Wednesday, May 19, 2010

becoming a lifetime member (lyn)

I get my little gold key today, and become a Lifetime Member of WeightWatchers.  Steve makes an announcement and the group congratulates me.  I am actually down 2.8 pounds from last week, and now weigh 120.6 pounds.  I flip back in my little WeightWatchers book and can’t believe that it says I weighed 160 pounds on September 16.  I wish I could be more excited, but achieving this goal has been overshadowed by my constant concern over money.

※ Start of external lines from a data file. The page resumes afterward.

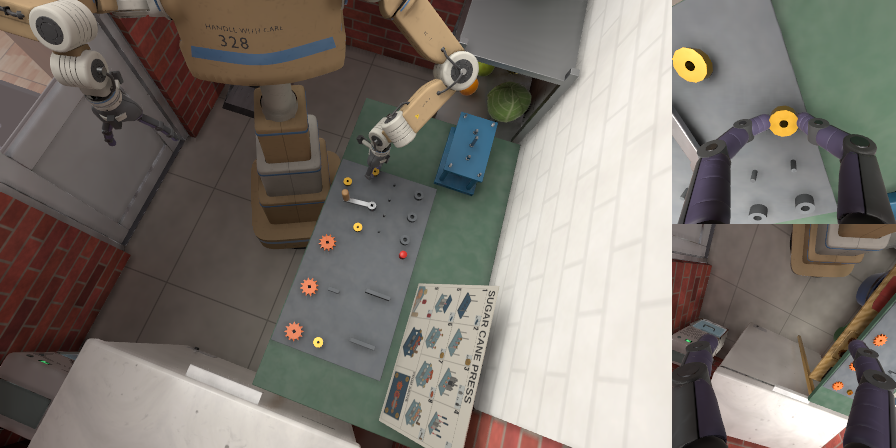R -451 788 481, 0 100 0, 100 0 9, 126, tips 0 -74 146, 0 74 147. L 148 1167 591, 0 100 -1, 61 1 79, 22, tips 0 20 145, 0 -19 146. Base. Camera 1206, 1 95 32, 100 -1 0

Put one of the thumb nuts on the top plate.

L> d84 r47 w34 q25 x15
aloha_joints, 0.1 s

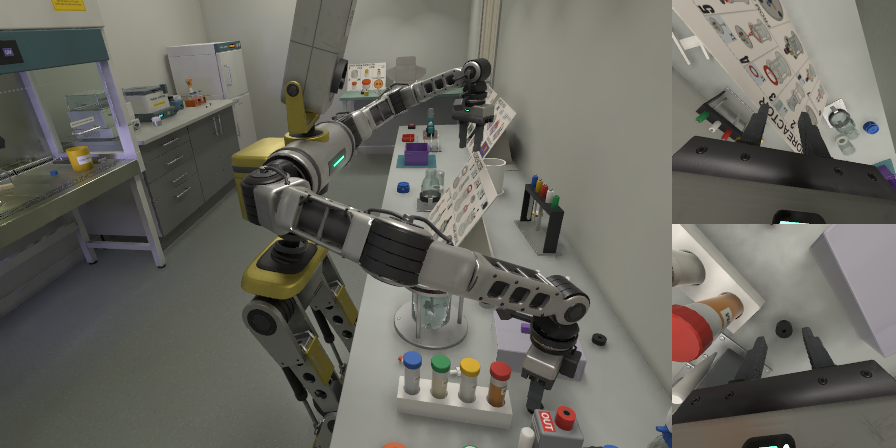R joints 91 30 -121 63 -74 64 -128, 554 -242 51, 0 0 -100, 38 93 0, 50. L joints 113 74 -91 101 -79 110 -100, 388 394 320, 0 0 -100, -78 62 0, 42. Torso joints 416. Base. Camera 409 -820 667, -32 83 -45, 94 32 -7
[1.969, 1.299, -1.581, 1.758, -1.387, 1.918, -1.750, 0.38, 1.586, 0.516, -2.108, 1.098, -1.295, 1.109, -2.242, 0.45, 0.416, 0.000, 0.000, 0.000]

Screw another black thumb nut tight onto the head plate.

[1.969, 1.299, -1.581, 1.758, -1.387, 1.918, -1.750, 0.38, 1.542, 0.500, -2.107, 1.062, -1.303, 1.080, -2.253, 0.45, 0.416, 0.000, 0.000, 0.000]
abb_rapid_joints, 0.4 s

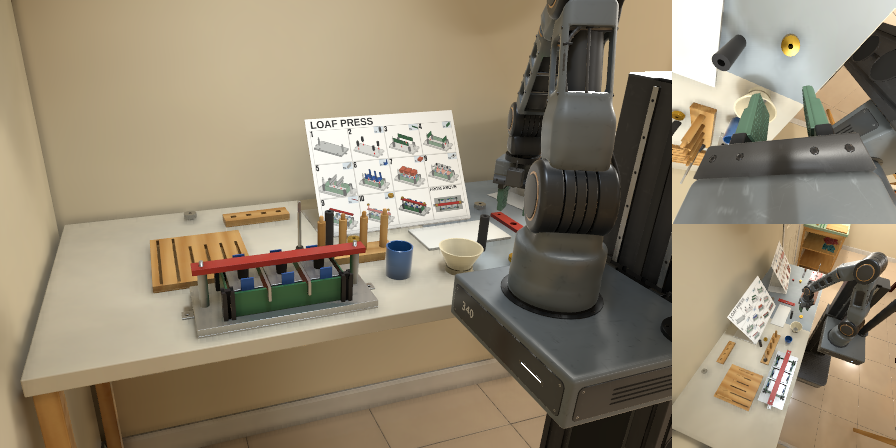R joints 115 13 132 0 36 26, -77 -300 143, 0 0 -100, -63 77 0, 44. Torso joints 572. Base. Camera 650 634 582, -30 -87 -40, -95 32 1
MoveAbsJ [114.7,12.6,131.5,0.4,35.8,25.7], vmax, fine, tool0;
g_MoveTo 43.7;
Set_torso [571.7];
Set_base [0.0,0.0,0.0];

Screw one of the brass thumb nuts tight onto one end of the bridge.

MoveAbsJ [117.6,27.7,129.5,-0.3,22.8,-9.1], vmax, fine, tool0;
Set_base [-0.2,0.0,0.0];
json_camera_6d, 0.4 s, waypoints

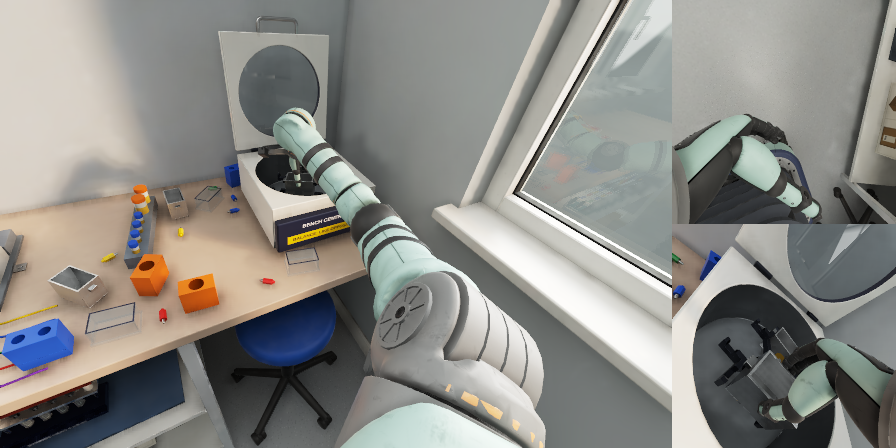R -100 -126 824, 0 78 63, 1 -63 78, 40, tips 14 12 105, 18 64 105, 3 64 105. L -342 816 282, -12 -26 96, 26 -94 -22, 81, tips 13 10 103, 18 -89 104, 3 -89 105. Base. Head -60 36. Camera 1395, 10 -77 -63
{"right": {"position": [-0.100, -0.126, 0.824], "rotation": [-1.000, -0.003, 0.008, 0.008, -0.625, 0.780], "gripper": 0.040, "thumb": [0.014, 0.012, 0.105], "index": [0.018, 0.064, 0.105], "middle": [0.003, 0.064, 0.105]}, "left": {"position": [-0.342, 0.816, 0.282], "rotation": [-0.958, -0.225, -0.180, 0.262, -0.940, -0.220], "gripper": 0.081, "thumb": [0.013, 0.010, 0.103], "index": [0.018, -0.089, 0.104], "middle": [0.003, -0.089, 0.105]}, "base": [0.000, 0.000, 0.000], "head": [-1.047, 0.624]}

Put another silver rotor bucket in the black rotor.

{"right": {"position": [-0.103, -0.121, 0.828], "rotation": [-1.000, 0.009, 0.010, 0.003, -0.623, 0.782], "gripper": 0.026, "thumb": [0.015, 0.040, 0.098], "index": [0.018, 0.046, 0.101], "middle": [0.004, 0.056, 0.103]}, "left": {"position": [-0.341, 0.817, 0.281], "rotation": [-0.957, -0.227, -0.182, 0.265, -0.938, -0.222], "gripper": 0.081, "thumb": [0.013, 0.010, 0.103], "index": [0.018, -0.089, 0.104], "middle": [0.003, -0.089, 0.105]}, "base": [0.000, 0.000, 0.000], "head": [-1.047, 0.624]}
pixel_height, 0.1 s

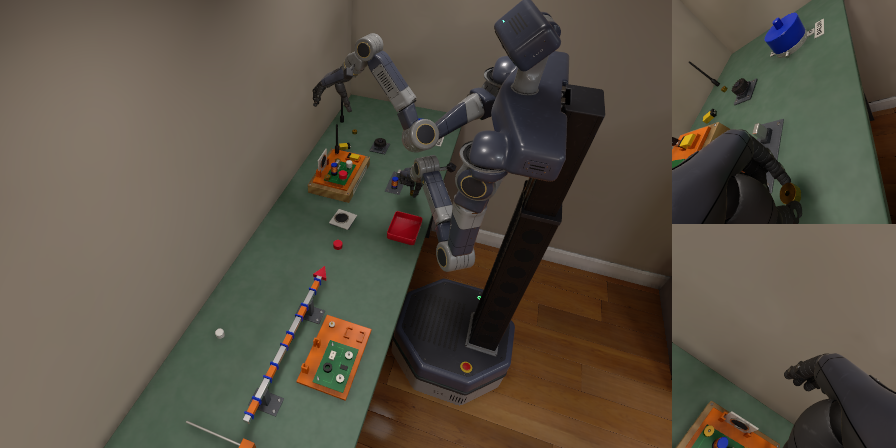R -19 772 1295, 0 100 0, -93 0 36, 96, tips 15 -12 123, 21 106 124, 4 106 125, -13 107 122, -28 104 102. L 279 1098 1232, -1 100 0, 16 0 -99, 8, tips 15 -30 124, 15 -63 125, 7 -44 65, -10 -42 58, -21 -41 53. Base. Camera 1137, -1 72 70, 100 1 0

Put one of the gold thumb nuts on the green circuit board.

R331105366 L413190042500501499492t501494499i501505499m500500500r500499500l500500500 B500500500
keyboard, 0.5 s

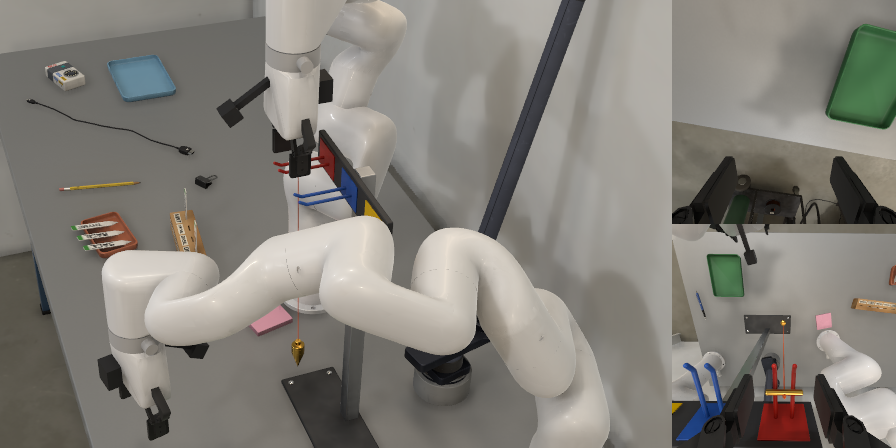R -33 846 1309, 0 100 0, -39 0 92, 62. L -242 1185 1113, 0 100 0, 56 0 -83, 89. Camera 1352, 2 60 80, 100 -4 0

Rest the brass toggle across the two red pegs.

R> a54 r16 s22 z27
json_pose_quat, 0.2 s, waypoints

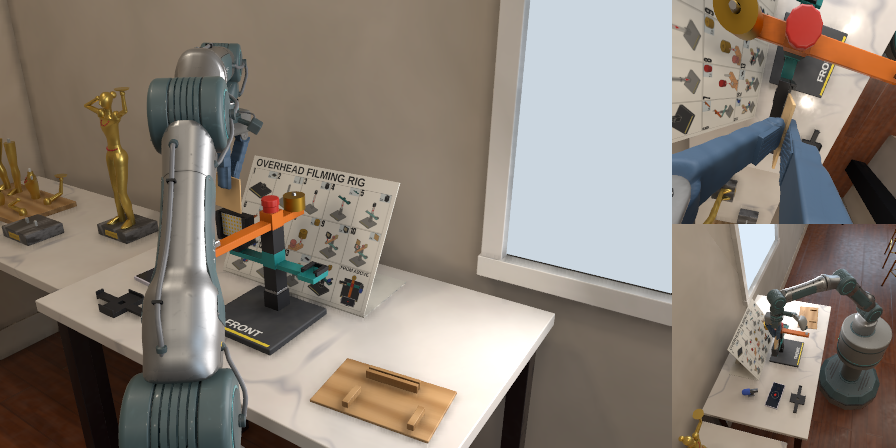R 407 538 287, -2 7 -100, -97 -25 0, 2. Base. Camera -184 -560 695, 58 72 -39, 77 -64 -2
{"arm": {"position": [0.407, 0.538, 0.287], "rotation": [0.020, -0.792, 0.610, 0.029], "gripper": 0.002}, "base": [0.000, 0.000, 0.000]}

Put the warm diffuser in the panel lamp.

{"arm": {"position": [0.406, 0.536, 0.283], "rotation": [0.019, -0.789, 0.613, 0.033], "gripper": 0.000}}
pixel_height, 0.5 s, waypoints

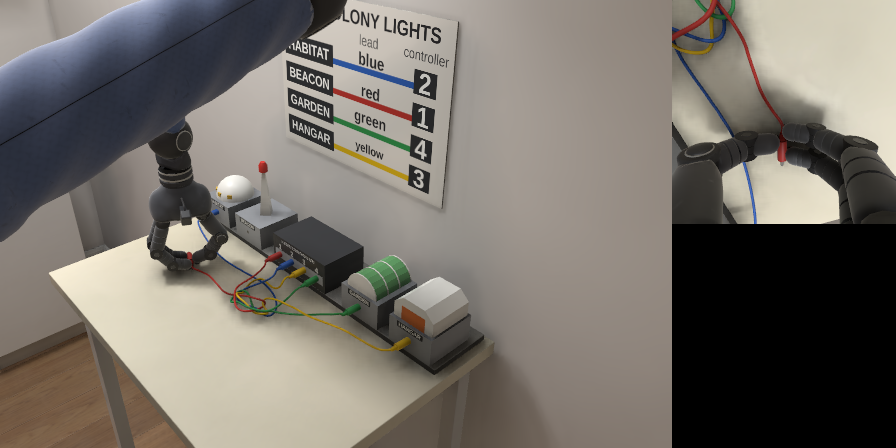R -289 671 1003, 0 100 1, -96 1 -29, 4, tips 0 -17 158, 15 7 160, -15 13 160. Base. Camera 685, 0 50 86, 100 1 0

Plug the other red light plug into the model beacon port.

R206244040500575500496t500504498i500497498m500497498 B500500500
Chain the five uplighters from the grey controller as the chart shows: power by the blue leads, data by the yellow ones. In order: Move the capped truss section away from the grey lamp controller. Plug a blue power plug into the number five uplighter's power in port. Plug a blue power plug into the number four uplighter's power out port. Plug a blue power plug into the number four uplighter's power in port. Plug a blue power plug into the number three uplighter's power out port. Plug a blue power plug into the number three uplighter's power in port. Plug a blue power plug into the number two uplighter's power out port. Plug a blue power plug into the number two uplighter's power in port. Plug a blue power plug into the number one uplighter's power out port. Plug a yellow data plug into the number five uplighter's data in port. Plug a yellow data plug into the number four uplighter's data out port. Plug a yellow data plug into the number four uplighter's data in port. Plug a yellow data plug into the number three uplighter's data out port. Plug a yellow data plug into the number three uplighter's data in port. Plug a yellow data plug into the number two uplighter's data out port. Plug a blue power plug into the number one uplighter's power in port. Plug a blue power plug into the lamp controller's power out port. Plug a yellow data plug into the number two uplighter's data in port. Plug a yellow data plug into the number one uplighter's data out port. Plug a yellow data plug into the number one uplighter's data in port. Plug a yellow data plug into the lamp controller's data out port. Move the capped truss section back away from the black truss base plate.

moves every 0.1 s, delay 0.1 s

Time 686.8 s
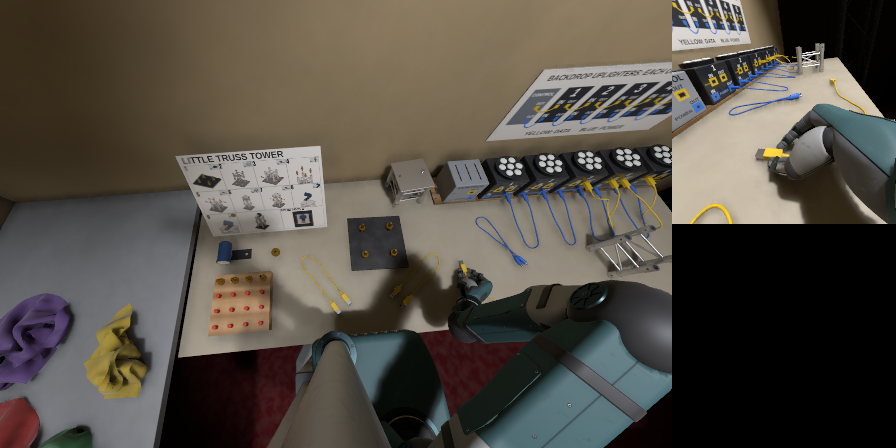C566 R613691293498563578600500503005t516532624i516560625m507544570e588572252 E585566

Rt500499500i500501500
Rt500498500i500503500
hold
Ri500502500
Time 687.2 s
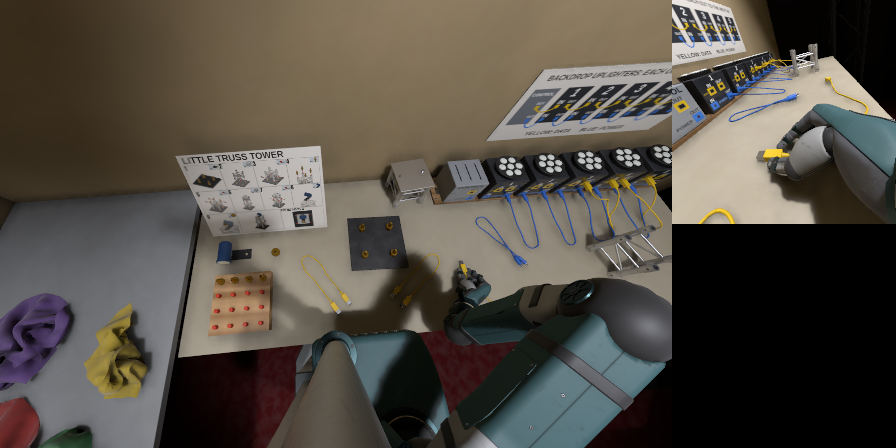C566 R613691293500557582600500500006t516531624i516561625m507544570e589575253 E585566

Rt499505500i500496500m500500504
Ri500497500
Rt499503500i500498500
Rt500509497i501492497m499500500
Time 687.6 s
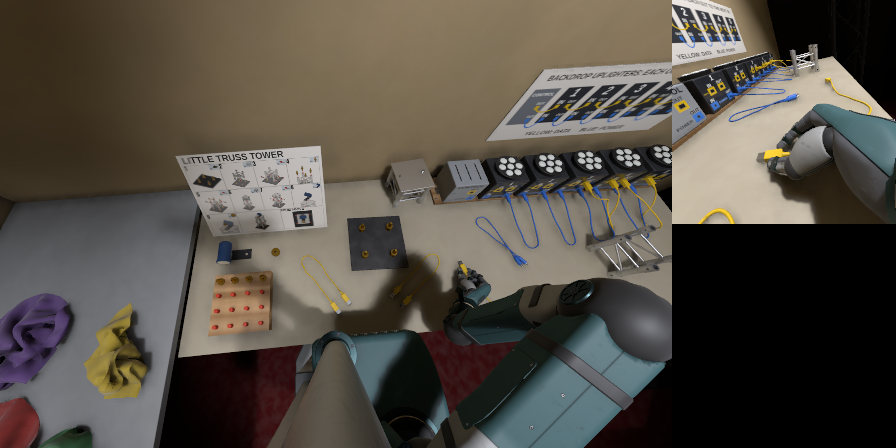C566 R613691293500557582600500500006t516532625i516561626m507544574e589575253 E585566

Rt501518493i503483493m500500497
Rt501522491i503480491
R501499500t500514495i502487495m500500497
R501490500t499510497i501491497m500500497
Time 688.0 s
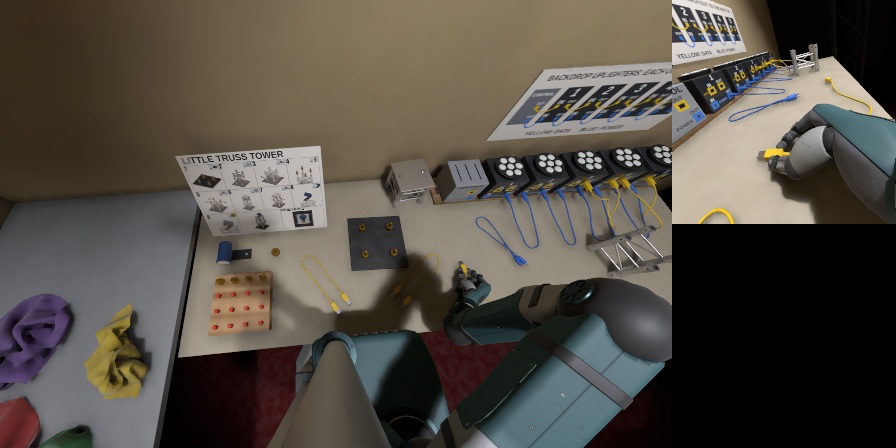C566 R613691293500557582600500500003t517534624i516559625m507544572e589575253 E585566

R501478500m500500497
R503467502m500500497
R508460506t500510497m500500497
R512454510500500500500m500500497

A friend suggests we have dinner next week and I have to say no.  I can only justify eating out if it’s very inexpensive or if there’s a good reason, such as a friend in town or a celebration of some kind. I desperately need a haircut, as my hair is too long and straggly; it hasn’t been cut since February.  But because my usual stylist, Stanley, only takes cash, I have to switch to a place that takes credit cards. 

I spend another 8 hours being an enumerator.  This won't  even cover my haircut and tip tomorrow and the groceries I bought today.  I feel I’ve become poor overnight.

Is this the rest of my life?  Because I certainly don’t want to be a Lifetime Member of this club.



Postscript:
I will try hard to make this my last entry about finances.  It’s too depressing to write about, and certainly can’t be too entertaining to read about.